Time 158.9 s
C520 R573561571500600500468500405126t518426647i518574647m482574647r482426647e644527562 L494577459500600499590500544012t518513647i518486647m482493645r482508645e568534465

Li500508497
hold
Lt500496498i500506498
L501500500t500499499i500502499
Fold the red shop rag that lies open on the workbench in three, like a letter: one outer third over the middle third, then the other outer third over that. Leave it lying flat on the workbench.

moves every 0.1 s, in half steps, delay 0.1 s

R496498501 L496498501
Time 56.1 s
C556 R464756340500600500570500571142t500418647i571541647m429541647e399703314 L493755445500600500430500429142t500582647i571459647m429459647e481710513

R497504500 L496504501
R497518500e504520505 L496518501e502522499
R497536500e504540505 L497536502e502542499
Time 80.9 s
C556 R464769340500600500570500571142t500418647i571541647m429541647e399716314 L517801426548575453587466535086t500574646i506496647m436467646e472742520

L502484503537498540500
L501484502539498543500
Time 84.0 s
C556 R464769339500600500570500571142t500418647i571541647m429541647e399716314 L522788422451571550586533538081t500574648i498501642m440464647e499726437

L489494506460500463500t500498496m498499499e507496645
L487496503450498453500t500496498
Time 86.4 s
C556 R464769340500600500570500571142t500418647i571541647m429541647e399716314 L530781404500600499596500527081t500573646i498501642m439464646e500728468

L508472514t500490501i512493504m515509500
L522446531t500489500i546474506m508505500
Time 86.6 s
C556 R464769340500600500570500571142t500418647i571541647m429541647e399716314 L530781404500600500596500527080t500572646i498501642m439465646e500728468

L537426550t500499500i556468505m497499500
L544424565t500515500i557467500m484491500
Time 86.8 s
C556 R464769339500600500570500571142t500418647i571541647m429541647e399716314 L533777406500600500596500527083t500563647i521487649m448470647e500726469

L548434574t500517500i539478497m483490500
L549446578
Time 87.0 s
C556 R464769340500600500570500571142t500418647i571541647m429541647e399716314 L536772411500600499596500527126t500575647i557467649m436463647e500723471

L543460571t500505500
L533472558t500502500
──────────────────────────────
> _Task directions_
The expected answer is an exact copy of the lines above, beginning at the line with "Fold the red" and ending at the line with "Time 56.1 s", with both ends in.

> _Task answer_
Fold the red shop rag that lies open on the workbench in three, like a letter: one outer third over the middle third, then the other outer third over that. Leave it lying flat on the workbench.

moves every 0.1 s, in half steps, delay 0.1 s

R496498501 L496498501
Time 56.1 s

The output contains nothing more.